Birthday Girl - Stuck working on her birthday, a young waitress is called upon to bring the reclusive restaurant owner his dinner. And she's offered a gift, of sorts. What is it? Don't expect to find out.

New York Mining Disaster - A young man who owns no formal suit has to borrow one five times in one year from his friend who likes to go visit zoos during typhoons - each time for a funeral. Then, a woman at a party tells him she killed someone. Then, a vignette related to the title. OK, I gotta admit this one did not make logical sense, unless you look at reading a story in much the same was as one might experience listening to experimental jazz. Which, I suspect, might very well be how Murakami looks at stories, at times.


Aeroplane:Or, How He Talked to Himself as If Reciting Poetry - A man is having an affair with an older,married woman. She tends to cry mysteriously. She tells him he talks to himself, although he's not aware of doing so. More surrealism.

The Mirror - A nightwatchman has a supernatural(?) experience. Can't say too much about it without giving it away, but yes, there's a mirror, and this is hands down one of the best 'ghost stories' I've ever read.

A Folklore for My Generation: A Prehistory of Late-Stage Capitalism - In college, the narrator always thought that two of his classmates seemed to be the most perfect students - and naturally, they seemed to share a perfect relationship. However, when he meets one of those classmates, years later, he hears the story from a different point of view.

Hunting Knife - At a vacation resort, a man on vacation with his wife notices a strange couple of guests staying at the same hotel: an elderly mother and her disabled son. Again, a story that's weirder than you might think.

A Perfect Day for Kangaroos - Sometimes, you should do something immediately, and not wait for the perfect day, because then, it'll be too late. But after all, if it's too late, life goes on.

Dabchick - This one crosses the line from surreal into absurd. It really sounds like one of those dreams that you have that make total sense while you're dreaming it, but after you wake up you realize it was completely ridiculous. I would totally have this dream, too, since I really need a better job right now.

Man-Eating Cats - A couple have an affair. When it's discovered, their marriages end, and they take off to Greece. But sitting pointlessly in Greece isn't necessarily as idyllic as it might seem. And it might end up stranger than you expect.

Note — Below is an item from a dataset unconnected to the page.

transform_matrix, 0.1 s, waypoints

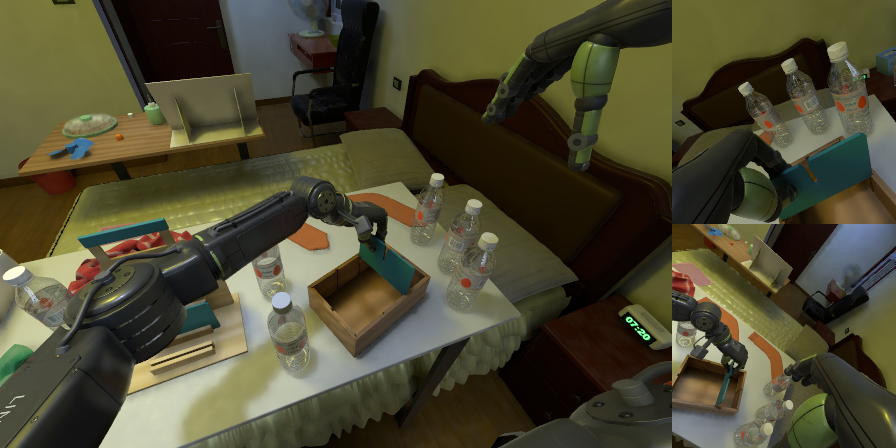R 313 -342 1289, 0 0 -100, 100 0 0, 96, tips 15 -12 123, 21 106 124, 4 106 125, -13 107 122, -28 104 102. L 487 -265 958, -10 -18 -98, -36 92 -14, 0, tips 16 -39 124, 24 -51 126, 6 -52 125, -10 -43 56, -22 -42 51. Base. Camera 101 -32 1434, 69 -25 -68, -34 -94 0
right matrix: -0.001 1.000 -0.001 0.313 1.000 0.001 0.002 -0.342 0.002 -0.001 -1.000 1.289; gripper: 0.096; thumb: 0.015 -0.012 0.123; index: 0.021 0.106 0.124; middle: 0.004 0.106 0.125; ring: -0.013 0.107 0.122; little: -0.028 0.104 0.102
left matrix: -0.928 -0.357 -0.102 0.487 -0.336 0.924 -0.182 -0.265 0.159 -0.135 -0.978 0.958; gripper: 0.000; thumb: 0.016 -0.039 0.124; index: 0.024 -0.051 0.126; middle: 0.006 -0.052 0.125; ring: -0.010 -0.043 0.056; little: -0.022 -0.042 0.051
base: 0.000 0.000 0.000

A 'Poor Aunt' Story - A meta-story about the writing process. Not my favorite in the collection. (But not bad enough to cause a star-docking).

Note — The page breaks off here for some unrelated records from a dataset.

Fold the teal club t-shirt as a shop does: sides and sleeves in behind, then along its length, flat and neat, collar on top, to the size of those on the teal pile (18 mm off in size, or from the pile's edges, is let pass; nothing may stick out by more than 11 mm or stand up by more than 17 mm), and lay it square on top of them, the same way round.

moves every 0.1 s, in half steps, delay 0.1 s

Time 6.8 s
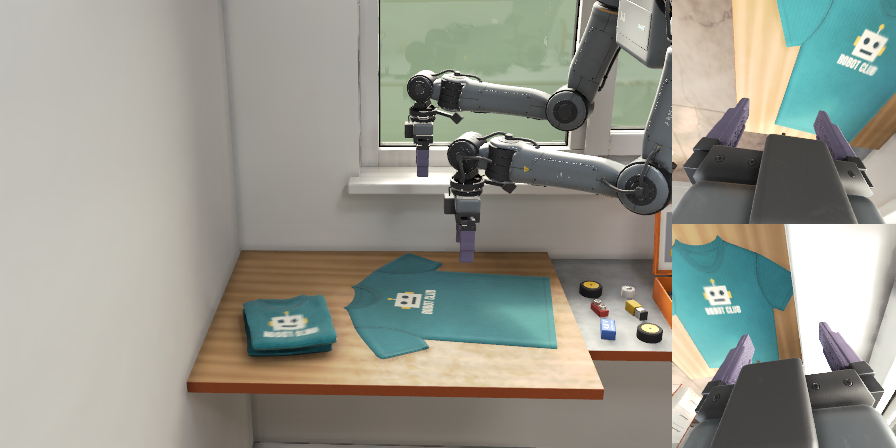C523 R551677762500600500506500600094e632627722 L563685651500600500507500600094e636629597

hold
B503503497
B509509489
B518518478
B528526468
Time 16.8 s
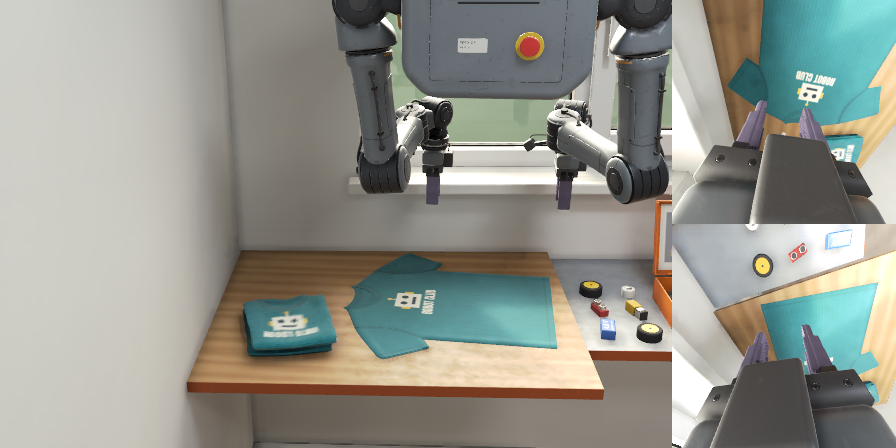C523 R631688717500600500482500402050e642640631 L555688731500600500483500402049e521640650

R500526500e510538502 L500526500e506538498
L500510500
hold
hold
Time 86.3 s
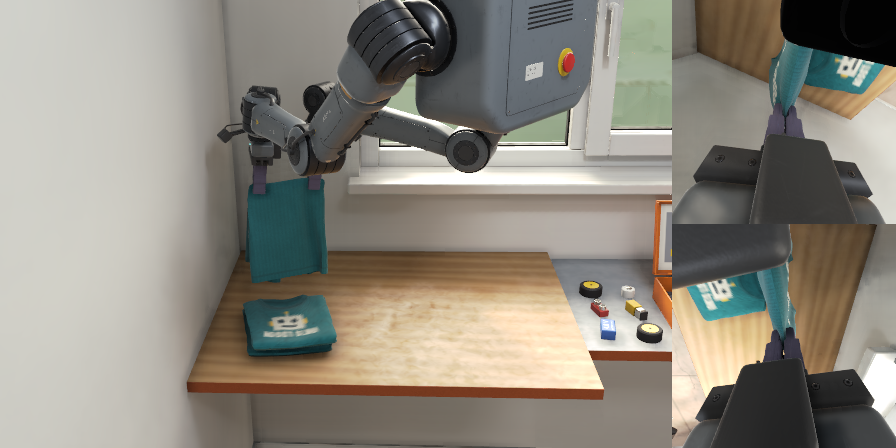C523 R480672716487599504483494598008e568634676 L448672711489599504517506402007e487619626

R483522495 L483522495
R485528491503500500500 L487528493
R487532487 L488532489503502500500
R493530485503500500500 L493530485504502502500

Nausea 1979 - It might be a horror story about a man suffering a curse. Or it might not. There is, indeed, vomiting, either way.

The Seventh Man - "In my case, it was a wave," he said. "There's no way for me to tell, of course, what it will be for each of you. But in my case it just happened to take the form of a gigantic wave. It presented itself to me all of a sudden one day, without warning, in the shape of a giant wave. And it was devastating."
This is the story of that typhoon, and what was lost, and the trauma following. Again, I'm tempted to classify this as a 'ghost story' - and to put it up there with the best of them.

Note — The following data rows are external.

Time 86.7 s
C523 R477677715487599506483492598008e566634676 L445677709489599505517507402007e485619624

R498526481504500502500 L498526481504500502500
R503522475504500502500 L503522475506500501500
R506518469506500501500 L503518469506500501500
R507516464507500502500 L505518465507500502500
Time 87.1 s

The Year of Spaghetti - A guy cooks spaghetti for a year and it is lonely and depressing. "Thinking about spaghetti that boils eternally but is never done is a sad, sad thing."

Tony Takitani - The moral of the story is: Don't try to get your wife to give up shopping, 'cause then she'll end up dead; it will be your fault, and what the hell are you going to do with all her clothes then?
You'll be sorry!
OK, maybe that's not actually the moral. It's actually a pretty emotionally harrowing, bizarre, and interesting piece.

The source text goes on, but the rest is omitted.